FLaNK-CDC/kafkacdc.md at main · tspannhw/FLaNK-CDC

CDC with NiFi, Kafka Connect, Flink SQL, Cloudera Data in Motion - FLaNK-CDC/kafkacdc.md at main · tspannhw/FLaNK-CDC

github.com

Data Flow for Flink CDC

Use Cloudera Streams Messaging Manager (SMM) to easily configure.

Kafka Connect Source -> CLASS NAME: io.debezium.connector.postgresql.PostgresConnector

Uses pgoutput to consume from Postgresql database via Debezium.

Data is produced to Kafka Topic: tspann.public.newjerseybus

CDC is in Stream!

As shown below using REST, we can export the Kafka Connect configuration as JSON.

Check out Swagger/REST API!

Let’s run some API calls.

Now let’s use those CDC events. Debezium CDC Kafka Messages have arrived.

CDC/Debezium/Kafka Consumer

We will now read those Debezium CDC events with Apache NiFi and send those changed PostgreSQL table rows to Oracle.

NiFi consumes from Kafka Topic: tspann.public.newjerseybus
Debezium JSON events are parsed by Apache NiFi.
NiFi sends after record to ForkEnrichment.
NiFi sends plain after record as inserts to Oracle 23 database/schema/table: FREEPDB1.TSPANN.NEWJERSEYBUS
Debezium Meta Data attributes are joined with after records to build annotated JSON record.
NiFi sends this enhanced JSON event to the Kafka Topic: ${sourcetable}-cdc ie. newjerseybus-cdc.

Consume from the Apache Kafka Topic

Set the schema name for schema registry lookups.

Let’s split it out to one record at a time.

Let’s pull out the Debezium JSON Event fields including the after record which is the full current record for the table.

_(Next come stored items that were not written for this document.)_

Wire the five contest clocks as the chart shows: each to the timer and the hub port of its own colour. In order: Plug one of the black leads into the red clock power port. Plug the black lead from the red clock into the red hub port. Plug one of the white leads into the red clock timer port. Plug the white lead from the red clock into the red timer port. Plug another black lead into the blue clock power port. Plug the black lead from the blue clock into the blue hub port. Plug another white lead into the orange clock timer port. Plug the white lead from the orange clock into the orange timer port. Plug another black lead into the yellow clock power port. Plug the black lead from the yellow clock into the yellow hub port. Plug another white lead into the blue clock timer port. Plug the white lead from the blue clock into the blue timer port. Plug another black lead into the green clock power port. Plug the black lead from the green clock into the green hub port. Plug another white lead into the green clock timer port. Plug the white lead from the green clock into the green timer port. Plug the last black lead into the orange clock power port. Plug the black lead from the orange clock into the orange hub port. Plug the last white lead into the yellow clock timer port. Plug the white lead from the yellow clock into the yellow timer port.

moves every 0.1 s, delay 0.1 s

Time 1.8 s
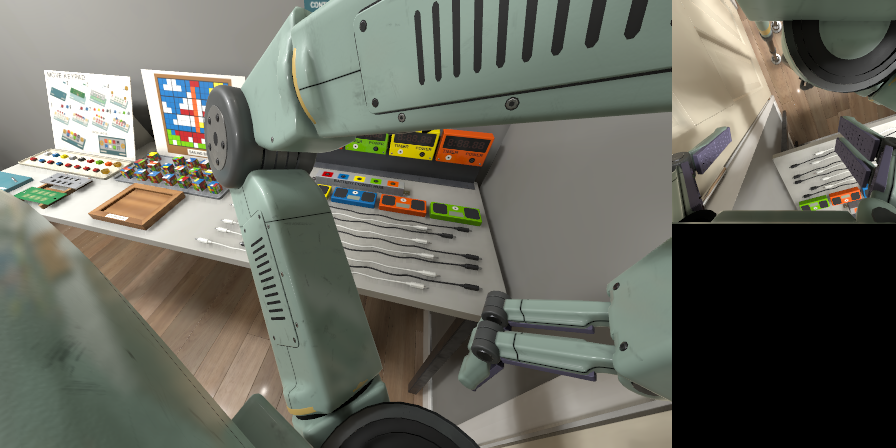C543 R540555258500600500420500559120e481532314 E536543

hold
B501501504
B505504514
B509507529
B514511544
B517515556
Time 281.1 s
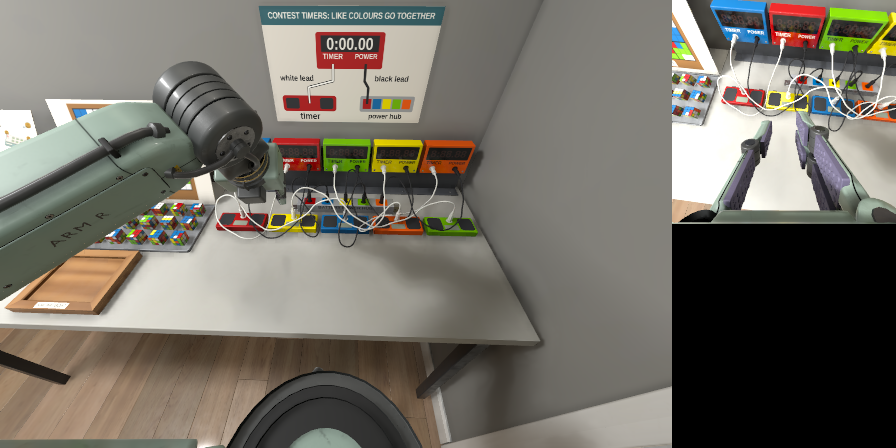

The other fields describe the source attributes.

EvaluateJsonPath (Parse JSON) — extract Debezium Event Fields

We pull out the after record (which will be the full current table record as JSON).

Let convert and filter via QueryRecord. We need to add a filter, this is a placeholder for now. It’s just SELECT *.

Let’s filter out empty records with routing (RouteOnAtribute).

In the remainder of the NiFi flow you can see which fork the record into two pieces. One piece goes raw to Oracle and the other is enhanced with extra fields.

Insert records from CDC into Oracle, automagically.

Our table design to receive Postgresql records into Oracle 23. When I started work, my first Oracle version was 5.

Rows have landed in our table.

Build New JSON Record: After the Fork Enrichment, Add Debezium Fields

After new JSON enhancement, let’s join those two records together automagically

Let’s stream this new joined record to our Kafka cluster.

The Final Kafka Message Produced From our New Fields

For development, use the free dockerized Oracle: https://hub.docker.com/r/gvenzl/oracle-free

Wrap-Up

As you can see Debezium is a very powerful way to stream change events from databases like PostgreSQL and use them for whatever purpose you stream fit. You can choose Kafka Connect and Kafka to receive your Debezium events or have Flink do it directly. Kafka Connect as support for more connectors, so that may be the go to choice for other connectors.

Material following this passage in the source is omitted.